This discussion focuses on simulating the time development of a 1D wavepacket governed by the Schrödinger equation using a three-point finite-difference discretization for the Laplacian and a fourth-order Runge-Kutta (RK4) method. The user experiences instability in the simulation, leading to oscillations and blowup of the wavepacket, particularly when encountering a step potential or scattering against itself.
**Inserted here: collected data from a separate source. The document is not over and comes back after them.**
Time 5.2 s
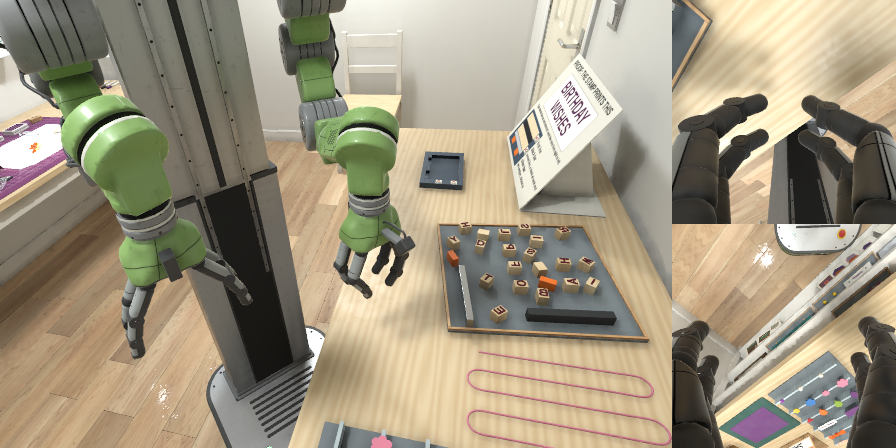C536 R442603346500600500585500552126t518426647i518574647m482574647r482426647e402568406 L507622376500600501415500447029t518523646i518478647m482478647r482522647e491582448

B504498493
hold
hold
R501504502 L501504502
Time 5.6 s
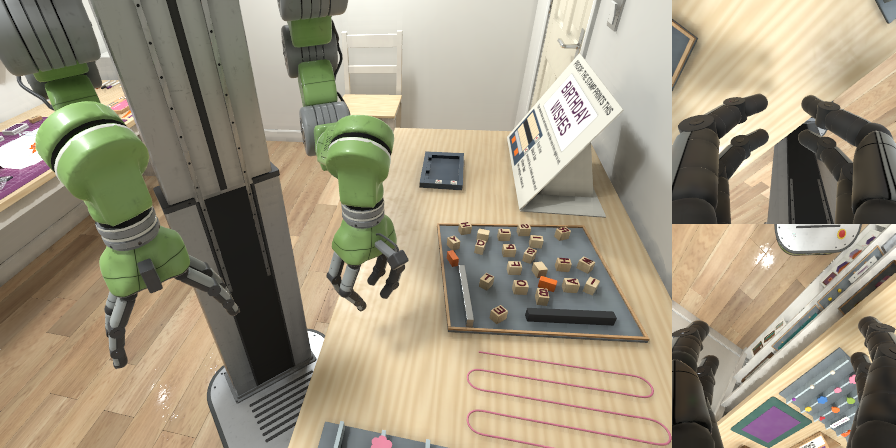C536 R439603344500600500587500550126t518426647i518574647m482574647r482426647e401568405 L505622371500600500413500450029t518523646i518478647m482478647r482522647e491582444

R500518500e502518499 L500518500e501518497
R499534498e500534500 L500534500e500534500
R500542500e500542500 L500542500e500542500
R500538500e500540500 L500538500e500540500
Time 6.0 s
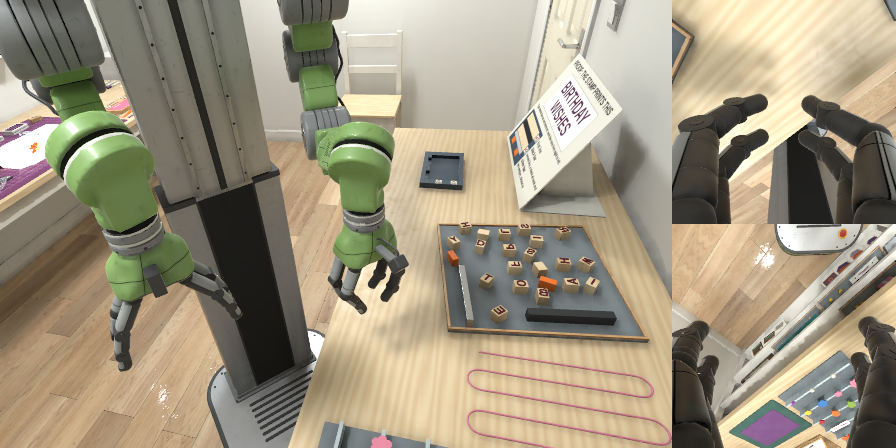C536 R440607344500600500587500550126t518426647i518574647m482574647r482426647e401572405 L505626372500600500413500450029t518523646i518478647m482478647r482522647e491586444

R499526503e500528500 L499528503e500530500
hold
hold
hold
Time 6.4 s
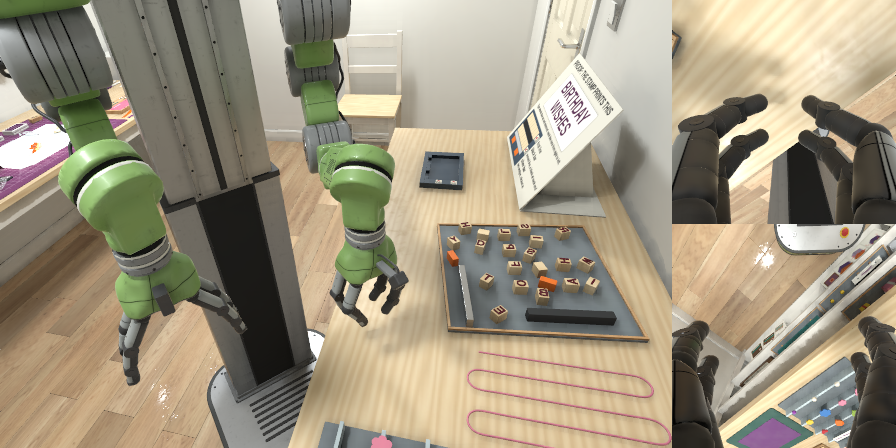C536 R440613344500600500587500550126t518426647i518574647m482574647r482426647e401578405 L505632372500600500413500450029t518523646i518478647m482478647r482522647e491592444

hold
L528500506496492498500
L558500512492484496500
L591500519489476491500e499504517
The conversation highlights the importance of stability in numerical methods, suggesting that reducing the time step may alleviate the issue. It concludes that while higher-order methods like RK4 can be effective, they may not always be superior to lower-order methods such as Crank-Nicolson due to conditional stability.

PREREQUISITES
  • Understanding of the Schrödinger equation and wavepacket dynamics
  • Familiarity with finite-difference methods for numerical PDEs
  • Knowledge of the Runge-Kutta method, specifically RK4
  • Concept of numerical stability and time step selection in simulations
NEXT STEPS
  • Research the Crank-Nicolson method for solving PDEs
  • Learn about numerical stability criteria for finite-difference methods
  • Explore techniques for debugging numerical simulations in programming
  • Investigate the implications of higher-order accuracy in numerical methods
USEFUL FOR

Researchers and developers working on numerical simulations of quantum mechanics, particularly those interested in wavepacket dynamics and stability in finite-difference methods.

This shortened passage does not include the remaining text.